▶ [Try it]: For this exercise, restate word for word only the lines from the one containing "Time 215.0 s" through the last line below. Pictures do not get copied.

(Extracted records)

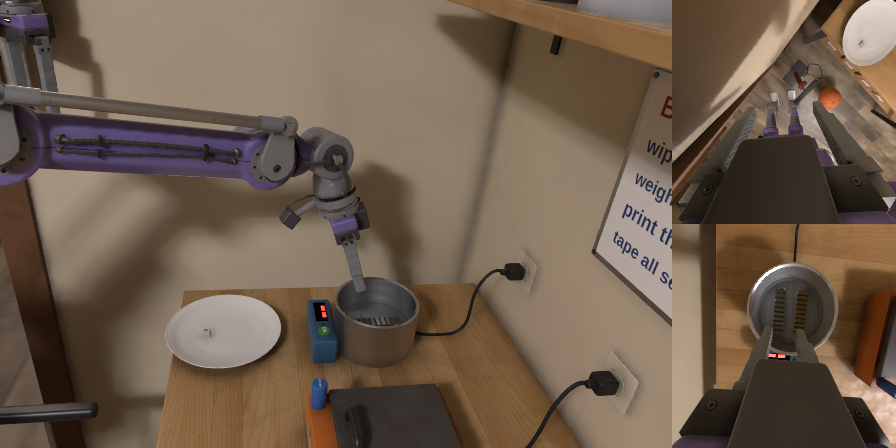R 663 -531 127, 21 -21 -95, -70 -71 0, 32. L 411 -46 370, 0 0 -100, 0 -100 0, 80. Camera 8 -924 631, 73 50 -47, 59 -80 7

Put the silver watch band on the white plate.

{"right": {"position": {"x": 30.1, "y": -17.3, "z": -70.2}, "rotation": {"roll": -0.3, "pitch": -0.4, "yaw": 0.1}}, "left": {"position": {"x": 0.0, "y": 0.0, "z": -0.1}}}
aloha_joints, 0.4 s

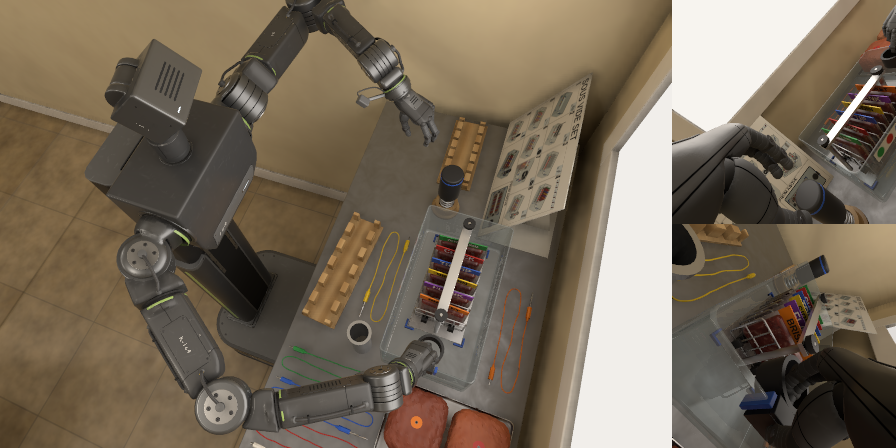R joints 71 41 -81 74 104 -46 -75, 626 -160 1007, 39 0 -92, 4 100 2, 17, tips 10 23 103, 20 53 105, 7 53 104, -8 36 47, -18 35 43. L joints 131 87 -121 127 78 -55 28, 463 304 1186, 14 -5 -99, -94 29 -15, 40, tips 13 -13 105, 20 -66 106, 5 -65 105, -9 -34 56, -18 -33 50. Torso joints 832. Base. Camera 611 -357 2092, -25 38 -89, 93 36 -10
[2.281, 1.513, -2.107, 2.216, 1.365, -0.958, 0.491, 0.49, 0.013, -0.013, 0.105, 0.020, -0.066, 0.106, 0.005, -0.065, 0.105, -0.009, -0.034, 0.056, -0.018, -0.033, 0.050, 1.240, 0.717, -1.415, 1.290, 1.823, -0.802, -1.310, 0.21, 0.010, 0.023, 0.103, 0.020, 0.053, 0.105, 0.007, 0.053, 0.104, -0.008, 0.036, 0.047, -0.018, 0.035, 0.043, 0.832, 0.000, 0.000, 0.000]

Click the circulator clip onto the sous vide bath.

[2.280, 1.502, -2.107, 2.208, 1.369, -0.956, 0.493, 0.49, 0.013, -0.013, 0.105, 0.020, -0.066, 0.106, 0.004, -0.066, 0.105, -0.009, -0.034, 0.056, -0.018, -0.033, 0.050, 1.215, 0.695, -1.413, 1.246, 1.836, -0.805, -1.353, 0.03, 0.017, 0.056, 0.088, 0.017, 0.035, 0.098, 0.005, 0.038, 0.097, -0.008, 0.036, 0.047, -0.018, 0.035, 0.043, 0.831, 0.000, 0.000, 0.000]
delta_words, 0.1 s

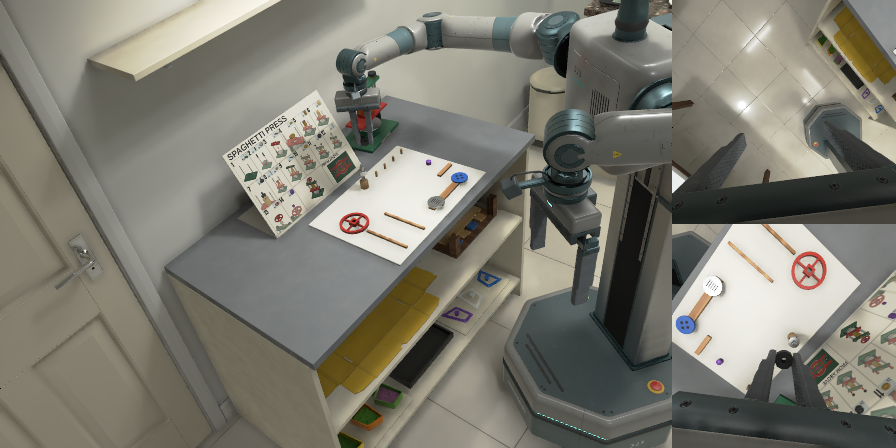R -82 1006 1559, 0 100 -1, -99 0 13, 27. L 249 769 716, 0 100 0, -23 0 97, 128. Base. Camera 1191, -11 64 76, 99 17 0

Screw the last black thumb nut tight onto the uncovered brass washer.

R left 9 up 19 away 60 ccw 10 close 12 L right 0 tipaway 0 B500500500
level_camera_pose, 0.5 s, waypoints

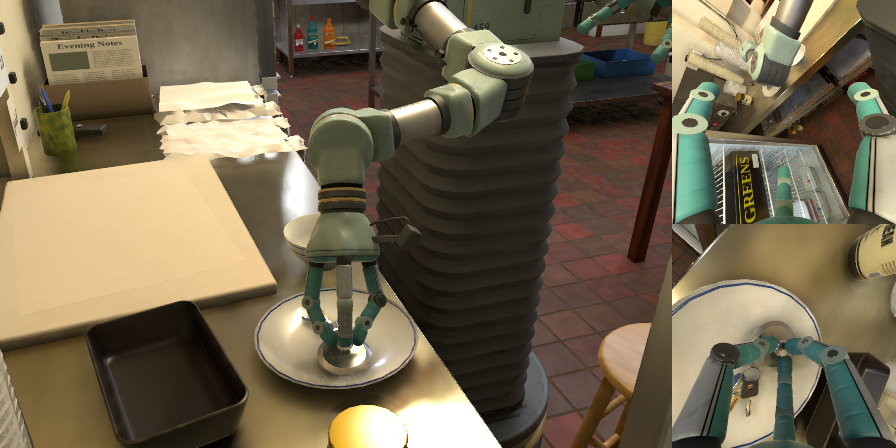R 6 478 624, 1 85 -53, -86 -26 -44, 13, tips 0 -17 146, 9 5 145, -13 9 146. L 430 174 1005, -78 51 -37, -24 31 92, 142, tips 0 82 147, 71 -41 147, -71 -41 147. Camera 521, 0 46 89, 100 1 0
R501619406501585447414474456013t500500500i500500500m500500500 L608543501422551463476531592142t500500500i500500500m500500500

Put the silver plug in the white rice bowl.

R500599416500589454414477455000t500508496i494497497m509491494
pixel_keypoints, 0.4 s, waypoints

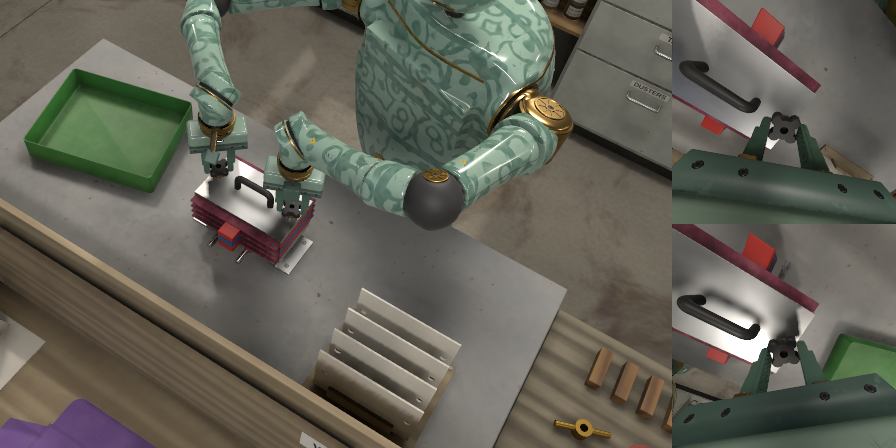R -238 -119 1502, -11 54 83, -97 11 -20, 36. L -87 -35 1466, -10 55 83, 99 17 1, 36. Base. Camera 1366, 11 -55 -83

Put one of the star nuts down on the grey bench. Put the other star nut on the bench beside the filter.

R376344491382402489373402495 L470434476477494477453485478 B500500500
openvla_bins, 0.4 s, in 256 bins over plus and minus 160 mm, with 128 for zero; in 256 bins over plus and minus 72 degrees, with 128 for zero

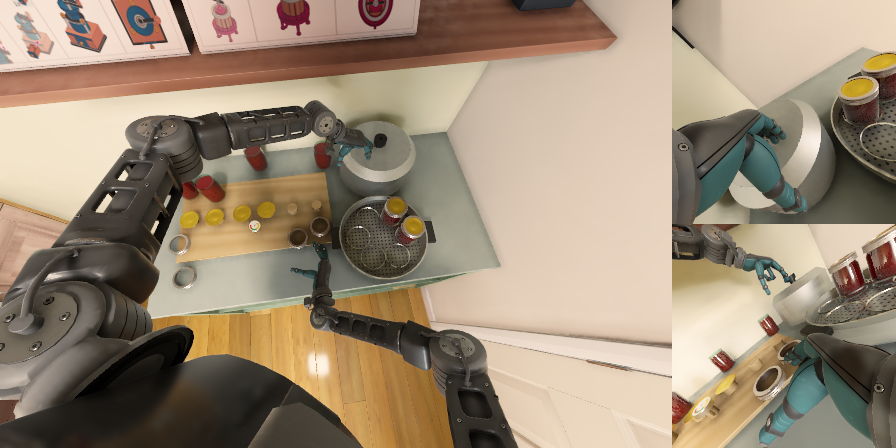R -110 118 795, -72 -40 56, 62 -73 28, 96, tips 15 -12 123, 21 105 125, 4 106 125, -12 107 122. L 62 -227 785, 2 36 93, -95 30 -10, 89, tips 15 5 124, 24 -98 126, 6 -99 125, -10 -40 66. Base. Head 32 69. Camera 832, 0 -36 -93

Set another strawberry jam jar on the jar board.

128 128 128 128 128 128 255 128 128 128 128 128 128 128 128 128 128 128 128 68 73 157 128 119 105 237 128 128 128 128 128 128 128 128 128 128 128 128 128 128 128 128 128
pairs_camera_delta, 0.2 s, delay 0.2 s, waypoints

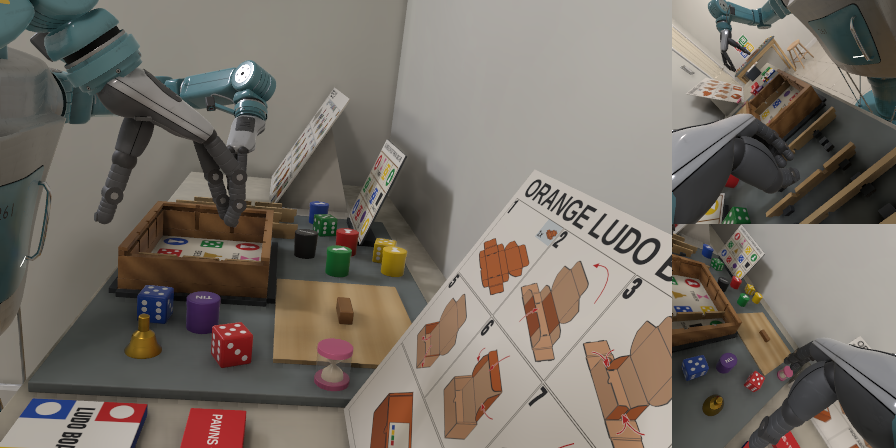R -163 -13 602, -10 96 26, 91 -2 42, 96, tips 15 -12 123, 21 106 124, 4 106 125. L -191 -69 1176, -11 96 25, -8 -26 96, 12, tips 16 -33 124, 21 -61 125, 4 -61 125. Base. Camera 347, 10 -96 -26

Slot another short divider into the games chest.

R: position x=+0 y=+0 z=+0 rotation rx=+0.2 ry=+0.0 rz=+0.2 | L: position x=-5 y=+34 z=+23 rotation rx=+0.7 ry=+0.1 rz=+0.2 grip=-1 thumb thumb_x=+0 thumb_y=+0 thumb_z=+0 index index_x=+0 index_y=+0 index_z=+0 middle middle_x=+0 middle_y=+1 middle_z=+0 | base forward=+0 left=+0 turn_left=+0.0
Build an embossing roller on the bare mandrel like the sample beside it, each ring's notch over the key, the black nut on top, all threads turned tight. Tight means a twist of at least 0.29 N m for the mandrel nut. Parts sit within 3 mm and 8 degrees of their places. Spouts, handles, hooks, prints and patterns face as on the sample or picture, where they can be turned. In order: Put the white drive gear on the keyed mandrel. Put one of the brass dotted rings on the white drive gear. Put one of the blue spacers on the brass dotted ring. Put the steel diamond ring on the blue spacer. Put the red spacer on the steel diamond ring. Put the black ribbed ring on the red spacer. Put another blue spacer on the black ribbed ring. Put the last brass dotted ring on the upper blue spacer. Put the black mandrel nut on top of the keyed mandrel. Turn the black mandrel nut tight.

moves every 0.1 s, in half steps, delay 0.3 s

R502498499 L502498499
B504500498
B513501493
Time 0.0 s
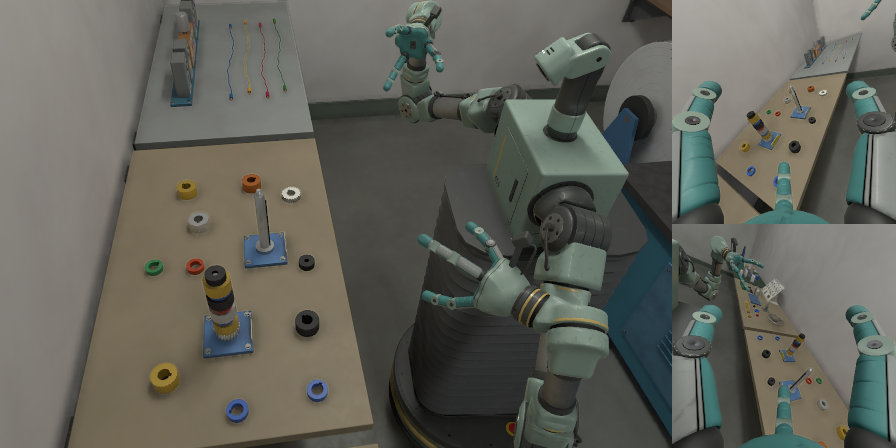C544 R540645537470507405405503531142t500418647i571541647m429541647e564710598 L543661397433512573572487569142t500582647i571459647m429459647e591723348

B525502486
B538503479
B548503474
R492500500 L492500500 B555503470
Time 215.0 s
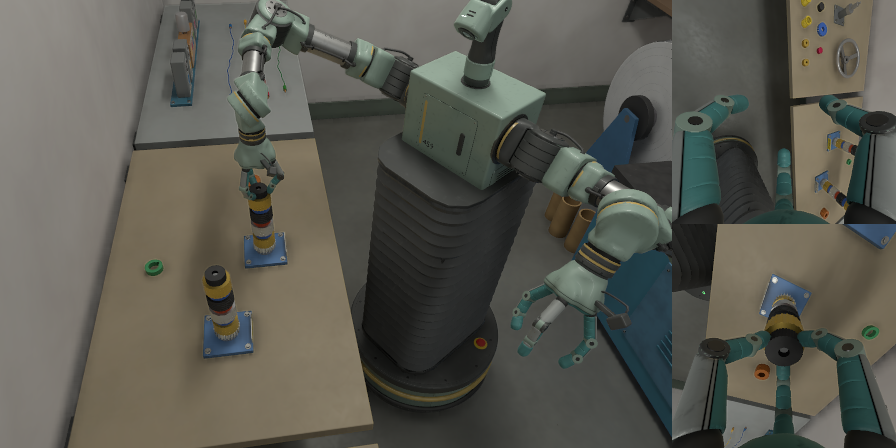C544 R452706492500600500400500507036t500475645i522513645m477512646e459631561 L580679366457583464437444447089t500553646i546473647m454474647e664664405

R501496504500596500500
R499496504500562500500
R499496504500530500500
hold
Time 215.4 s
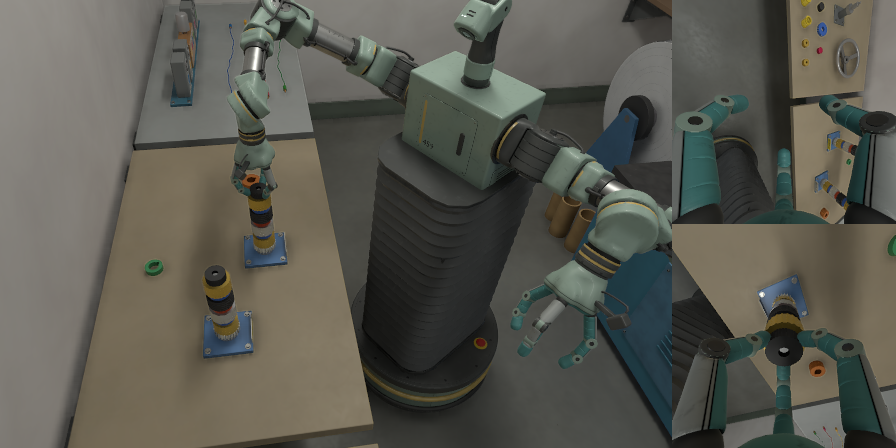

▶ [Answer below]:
Time 215.0 s
C544 R452706492500600500400500507036t500475645i522513645m477512646e459631561 L580679366457583464437444447089t500553646i546473647m454474647e664664405

R501496504500596500500
R499496504500562500500
R499496504500530500500
hold
Time 215.4 s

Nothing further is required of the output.